- Winner: Daniela Darcourt
- No. of episodes: 10

Release
- Original network: América Televisión
- Original release: July 14 – September 22, 2018

Season chronology
- ← Previous Season 1 Next → Season 3

= El Artista del Año season 2 =

Season two of El Artista del Año premiered on July 14, 2018, on the América Televisión network.

== Cast ==

=== Contestants ===
On July 11, the first ten participants of the show were presented through a press conference.

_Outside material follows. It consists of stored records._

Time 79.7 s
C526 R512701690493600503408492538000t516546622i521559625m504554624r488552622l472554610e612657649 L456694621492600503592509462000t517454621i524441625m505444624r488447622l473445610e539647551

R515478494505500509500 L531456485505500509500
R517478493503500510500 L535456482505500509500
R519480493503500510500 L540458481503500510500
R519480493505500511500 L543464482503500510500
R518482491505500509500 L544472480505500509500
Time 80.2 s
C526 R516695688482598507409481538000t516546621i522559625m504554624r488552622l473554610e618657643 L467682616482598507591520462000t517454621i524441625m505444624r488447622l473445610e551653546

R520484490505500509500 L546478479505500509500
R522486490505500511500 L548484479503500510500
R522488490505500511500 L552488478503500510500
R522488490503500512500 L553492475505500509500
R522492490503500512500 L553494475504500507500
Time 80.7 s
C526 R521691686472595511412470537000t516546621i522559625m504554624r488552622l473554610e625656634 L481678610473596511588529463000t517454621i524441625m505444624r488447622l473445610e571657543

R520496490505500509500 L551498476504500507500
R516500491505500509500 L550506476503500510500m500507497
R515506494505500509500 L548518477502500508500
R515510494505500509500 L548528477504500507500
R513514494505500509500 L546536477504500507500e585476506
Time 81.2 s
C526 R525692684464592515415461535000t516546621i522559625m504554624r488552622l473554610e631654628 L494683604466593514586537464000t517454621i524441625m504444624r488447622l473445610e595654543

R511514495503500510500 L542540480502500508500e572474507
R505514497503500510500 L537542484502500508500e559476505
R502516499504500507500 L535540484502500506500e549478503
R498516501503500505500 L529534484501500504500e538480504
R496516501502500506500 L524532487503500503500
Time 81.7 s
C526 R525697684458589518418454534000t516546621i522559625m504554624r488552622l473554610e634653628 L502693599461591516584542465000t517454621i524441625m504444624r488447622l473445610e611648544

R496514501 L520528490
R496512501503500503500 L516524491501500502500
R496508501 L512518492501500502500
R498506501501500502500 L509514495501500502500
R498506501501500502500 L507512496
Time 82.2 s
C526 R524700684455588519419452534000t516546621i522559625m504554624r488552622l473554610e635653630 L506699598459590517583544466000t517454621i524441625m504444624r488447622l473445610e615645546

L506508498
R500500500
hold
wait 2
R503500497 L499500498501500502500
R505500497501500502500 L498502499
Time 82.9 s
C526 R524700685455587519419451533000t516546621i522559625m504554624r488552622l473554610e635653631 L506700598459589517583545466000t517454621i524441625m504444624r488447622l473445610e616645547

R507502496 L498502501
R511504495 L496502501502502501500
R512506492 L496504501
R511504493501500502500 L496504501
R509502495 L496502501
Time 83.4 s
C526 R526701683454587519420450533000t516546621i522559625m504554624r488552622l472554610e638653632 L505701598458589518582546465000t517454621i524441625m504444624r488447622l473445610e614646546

Although it was predetermined that ten contestants were the same as last season, it was announced that in the second gala would enter two new participants. The first of them was Ebelin Ortiz, while John Kelvin and Mirella Paz met in a duel qualified by the judges to occupy the second pass in the competition, finally the judges decided to give the pass to both, giving a total of thirteen contestants in place of the twelve provided.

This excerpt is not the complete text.